= Griffin Markham =

Sir Griffin Markham (d. aft. 1644) was an English soldier.

==Life==
Griffin Markham was the son of Thomas Markham (1530–1607) and of Mary Griffin (1540-ca.1633) of Ollerton, Nottinghamshire. He likely converted to Roman Catholicism early in his life, under the influence of his mother.

On 29 May 1592, he married Anne Roos.
Robert Devereux, 2nd Earl of Essex, knighted him in 1591 at the siege of Rouen.
During the Nine Years War in Ireland (1594–1603) he commanded the cavalry under Sir Conyers Clifford, and his opportune arrival and counter-charge after the defeat of the infantry at the Battle of Curlew Pass (1599) saved the army from complete disaster.
His right arm was broken during the affray.

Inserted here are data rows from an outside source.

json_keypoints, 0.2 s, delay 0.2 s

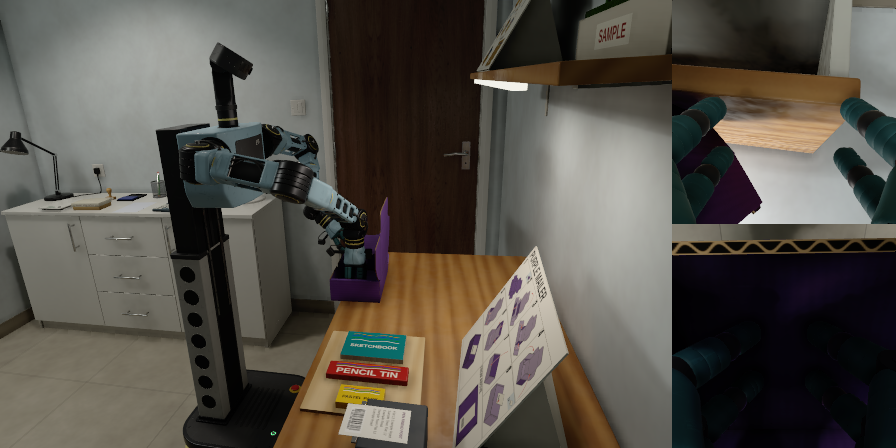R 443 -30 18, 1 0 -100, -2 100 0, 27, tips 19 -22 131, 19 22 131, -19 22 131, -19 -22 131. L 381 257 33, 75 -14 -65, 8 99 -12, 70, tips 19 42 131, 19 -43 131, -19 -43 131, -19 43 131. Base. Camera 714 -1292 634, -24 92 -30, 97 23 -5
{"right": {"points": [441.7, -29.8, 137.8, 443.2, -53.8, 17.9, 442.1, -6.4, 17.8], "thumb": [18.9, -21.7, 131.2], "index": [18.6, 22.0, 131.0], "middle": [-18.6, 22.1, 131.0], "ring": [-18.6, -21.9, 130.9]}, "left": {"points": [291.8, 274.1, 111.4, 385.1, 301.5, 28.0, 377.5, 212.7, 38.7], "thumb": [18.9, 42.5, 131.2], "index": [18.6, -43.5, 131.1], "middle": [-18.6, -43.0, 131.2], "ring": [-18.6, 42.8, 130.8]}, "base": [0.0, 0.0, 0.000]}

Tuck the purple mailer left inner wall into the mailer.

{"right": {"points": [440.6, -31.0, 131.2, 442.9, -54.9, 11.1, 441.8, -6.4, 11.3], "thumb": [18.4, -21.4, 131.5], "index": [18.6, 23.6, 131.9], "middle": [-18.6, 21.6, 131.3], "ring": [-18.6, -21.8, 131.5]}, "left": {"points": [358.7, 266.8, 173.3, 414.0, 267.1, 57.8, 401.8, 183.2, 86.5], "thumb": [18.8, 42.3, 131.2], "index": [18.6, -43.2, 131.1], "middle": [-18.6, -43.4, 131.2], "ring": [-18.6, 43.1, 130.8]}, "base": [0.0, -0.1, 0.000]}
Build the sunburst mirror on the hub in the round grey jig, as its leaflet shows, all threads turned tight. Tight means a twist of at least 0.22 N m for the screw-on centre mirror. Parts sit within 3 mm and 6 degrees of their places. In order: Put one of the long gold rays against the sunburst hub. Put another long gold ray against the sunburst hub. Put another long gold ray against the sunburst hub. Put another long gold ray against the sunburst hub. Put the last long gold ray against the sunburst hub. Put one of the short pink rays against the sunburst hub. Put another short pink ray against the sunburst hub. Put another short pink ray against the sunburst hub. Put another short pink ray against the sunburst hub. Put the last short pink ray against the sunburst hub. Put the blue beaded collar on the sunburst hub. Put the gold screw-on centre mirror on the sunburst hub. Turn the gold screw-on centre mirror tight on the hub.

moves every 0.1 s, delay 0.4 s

Markham was banished from court for unknown reasons around 1593.
Although he had anticipated the accession of King James I with a degree of hope, after it occurred in March, 1603, he experienced disappointment with the new monarch's lack of favour, and took part in the Bye Plot (June, 1603) and subsequently the Main Plot (July, 1603), for which he was convicted (1603) and sentenced to death.
However, he was reprieved from execution and exiled (1605).
His properties were given to his cousin, Sir John Harington.

He spent the rest of his life in exile in Europe, acting as a spy for Robert Cecil, and joining the English regiment in the Low Countries; there he fell out with Sir Edmund Baynham, a conspirator in the Gunpowder Plot, and fought a bloody duel with him.